Hockey gets Rio boost
The Indian Olympic Association (IOA) is perhaps yet to come to terms with the disorder that prevails in many a discipline, even as Rio Olympics are round the corner, but at least a whiff of fresh air is emanating from the national sport and in the nick of time.
The Indian Olympic Association (IOA) is perhaps yet to come to terms with the disorder that prevails in many a discipline, even as Rio Olympics are round the corner, but at least a whiff of fresh air is emanating from the national sport and in the nick of time. If anything, the manner the boys made history at London a couple of days back, overly reinforces the fact that one can derive positives if the authorities dare to take risks.
That is precisely where one should laud Hockey India’s gamble of fielding a young team for a coveted event like the Champions Trophy, where India’s performances till date have been nothing to rave about.
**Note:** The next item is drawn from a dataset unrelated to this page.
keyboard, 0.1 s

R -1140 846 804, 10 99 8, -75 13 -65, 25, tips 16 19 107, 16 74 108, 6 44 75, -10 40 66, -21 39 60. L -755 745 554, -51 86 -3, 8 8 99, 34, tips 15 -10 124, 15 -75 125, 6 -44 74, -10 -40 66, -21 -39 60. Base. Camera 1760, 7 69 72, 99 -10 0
The silver lining to the bronze of three decades old signals the dawn of a new era for the men’s squad. That also serves as the perfect starting point to the last leg of preparation for the ensuing big one at Rio.
That India managed to win silver losing to the formidable Australians with all their guns blazing despite ‘resting’ two of its proven seasoned-campaigners, captain Sardar Singh and drag-flicker Rupinder Pal Singh, is perhaps the biggest possible gain from the latest outing. As team coach Roelant Oltmans pointed out, ‘we won confidence on our way to Rio.’
The solid bench strength is a tribute to the years of toil that have been put in to bring the country to a level that almost seems a throwback to the late seventies when India’s stick-wizardry was the most feared one in the world of hockey. Credit should go to stand-in skipper PR Sreejesh, whose magnificent goal-keeping abilities have saved the country from many possible ignominious defeats.
There is no denying that he has been the country’s Most Valuable Player for several years now. Suddenly, it seems like the team is spoilt for choice considering that youngsters like SV Sunil, Harmanpreet Singh, Manpreet Singh and Mandeep Singh have risen to the task so admirably that the absence of the seniors was hardly felt anytime during the 2016 FIH Champions Trophy.
Taken pragmatically, the brilliant showing by Oltmans’ boys does raise hopes of Olympic glory, particularly because the players blended well as a team and the return of the old guard, including the presently injured Birendra Lakra, will solidify the medal prospects. However, in the hour of glory and caught in the euphoric moments, the HI must serve a note of caution.
Indians are notoriously inconsistent, something that was also on show in London, which is not a good augury for a team that relies on defensive techniques and seldom goes on the offensive in terms of raids. That India conceded a whopping 39 penalty corners is something that should have the alarm bells ringing.
A welcome feature has been the major turnaround brought about on mental temperament. India should spend the next two months to iron out these flaws and also streamline its strengths considering the intensity with which Olympics will be fought. The boys fell at the final front but won a millions of hearts.